“Let’s see which of his little lot is coming to Whitby?” she said, and hunted carefully through three columns till she found that Adelaide Countess of Fylingdales, Mr. Sidney Robinson, nurse baby and suite, were at the Fylingdales Hotel, on the East Cliff. Lord Fylingdales, her eldest son, is the widower of a Gaiety girl who actually died after she had been a Countess a year, poor dear! Aunt Gerty knew her. He is Lord of the Manor here, and his portrait is all over the place.

“Old Adelaide’s a shocking frump, Lucy; you needn’t distress yourself about her!” said Aunt Gerty consolingly to Mother.

“I am not distressing myself about her, Gertrude,” replied my Mother, and she didn’t look at all distressed in her neat short blue serge seaside dress, and shady hat. She looked ten.

“I know her son,” Aunt Gerty went on. “A fish without a backbone. I very nearly had the privilege of leading him astray myself. It is Irene Lauderdale now, I hear.”

“I wish you’d stow your theatrical recollections, Gerty,” said Mother. “Come, Tempe, get your things on, we will go and take rooms for your father and my husband.”

“Brava!” said Mr. Aix. “Capital accent there.”

“Oh, you go along!” said Mother, and we went off at once and engaged George’s rooms. We got very nice large ones, with dark green outside shutters to the windows, and took a great deal of trouble to explain George’s little ways to them, for their sake as well as his. Ben will valet him. Mother told the people that he is bringing his man, who will, however, sleep out. George never gets up till twelve, French fashion.

Poor Ben, he may as well make himself useful, for he certainly isn’t ornamental just now. He can’t speak, he can only croak, and though he isn’t very big, he seems to have the power of burrowing inside himself and bringing up a great voice like a steam-roller. He is not a manly man, yet, but he certainly is a boily boy. He has got some spots on his face that he thinks much bigger than they really are, and he keeps them and himself out of sight as much as possible. He says just now he doesn’t care at all what he does, he doesn’t even mind playing servant for a bit, if George would like it.
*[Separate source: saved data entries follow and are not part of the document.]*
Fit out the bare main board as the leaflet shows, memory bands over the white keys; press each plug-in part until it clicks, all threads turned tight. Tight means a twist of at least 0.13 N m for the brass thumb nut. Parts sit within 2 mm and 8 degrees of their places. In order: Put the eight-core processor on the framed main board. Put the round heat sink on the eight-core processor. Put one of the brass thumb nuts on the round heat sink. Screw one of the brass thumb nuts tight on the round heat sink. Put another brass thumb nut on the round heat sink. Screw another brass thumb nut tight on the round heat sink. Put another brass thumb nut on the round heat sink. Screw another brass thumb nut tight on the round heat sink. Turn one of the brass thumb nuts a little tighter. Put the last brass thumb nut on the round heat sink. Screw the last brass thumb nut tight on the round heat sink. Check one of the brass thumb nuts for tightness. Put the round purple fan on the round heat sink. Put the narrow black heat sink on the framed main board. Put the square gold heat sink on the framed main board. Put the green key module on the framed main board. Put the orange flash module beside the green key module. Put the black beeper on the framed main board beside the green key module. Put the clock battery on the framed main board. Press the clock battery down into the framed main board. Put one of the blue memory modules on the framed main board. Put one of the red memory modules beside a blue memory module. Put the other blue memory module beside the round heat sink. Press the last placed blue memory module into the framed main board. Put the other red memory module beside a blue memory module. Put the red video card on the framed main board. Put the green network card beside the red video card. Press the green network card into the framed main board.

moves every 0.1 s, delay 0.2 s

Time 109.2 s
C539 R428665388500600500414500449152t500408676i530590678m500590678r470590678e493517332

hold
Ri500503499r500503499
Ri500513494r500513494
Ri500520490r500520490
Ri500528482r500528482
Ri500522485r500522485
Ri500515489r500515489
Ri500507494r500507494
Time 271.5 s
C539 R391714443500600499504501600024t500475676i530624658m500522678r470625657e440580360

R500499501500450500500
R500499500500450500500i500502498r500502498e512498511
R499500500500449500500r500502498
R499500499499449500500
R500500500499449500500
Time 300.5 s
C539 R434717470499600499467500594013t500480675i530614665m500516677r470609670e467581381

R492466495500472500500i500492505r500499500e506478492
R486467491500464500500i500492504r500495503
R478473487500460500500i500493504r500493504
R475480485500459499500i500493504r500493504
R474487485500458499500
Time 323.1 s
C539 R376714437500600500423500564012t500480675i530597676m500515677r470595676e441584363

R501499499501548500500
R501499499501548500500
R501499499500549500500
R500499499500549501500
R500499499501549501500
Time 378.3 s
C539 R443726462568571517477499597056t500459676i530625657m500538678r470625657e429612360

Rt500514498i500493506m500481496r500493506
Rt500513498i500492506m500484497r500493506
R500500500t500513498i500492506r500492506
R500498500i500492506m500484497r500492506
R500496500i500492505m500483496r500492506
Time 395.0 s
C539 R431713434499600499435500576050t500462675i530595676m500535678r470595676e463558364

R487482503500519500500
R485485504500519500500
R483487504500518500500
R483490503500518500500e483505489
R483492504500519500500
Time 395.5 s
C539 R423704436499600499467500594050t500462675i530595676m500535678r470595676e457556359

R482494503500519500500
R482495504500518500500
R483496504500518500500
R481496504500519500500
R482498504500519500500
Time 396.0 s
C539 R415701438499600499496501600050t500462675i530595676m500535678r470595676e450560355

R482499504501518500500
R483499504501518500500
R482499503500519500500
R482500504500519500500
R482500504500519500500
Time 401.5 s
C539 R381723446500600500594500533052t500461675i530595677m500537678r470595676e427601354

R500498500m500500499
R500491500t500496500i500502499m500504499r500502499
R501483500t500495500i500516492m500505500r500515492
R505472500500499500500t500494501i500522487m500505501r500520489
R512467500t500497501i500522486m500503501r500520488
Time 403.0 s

Mother tells him he is a good boy and the comfort of her life, and that if she can manage it, she will get him sent to college after this, only he had better please the mammon of unrighteousness all he can. So he means to be a good valet to the Mammon.

The Fylingdales Hotel is in the best part of the town, on the East Cliff, and they dine late there every evening, and don’t pull the blinds down, and the townspeople walk backwards and forwards, and watch the people dining at seven-thirty, dressed in their nudity. I think evening dress looks quite wrong at the seaside. Aunt Gerty and Mother put on a different blouse every evening, and look nice and cosy and comfortable, though George does say sarcastic things about the tyranny of the blouse, and the way Aunt Gerty will call it Blowse. I wash my face, that is all the dressing I do. Ben puts on an old smoker of George’s, and flattens out his hair to support the character of being the only gentleman of the party, unless Mr. Aix is there to supper, and the less said about Mr. Aix’s clothes the better.

Ben makes boats all day, when he isn’t in one, and Ariadne makes poetry. Her one idea, having come to the sea for her health, is to avoid it, and seek the rather scrubby sort of woods which is all you can expect at the seaside. So every afternoon nearly we take a donkey to Ruswarp or to Cock Mill, and “ride and tie.” We used to pick out a very smart donkey, but a very naughty one. He was called Bishop Beck, perhaps for that reason, and he went slow,—that was to be expected, but when he stopped quite still and wouldn’t move for an hour or more in the middle of Cock Mill Wood, long, long after one had stopped beating him (for he looked at us and made us feel ridiculous), Ariadne said she would rather do without adventitious aid of this kind, for it interfered with her afflatus.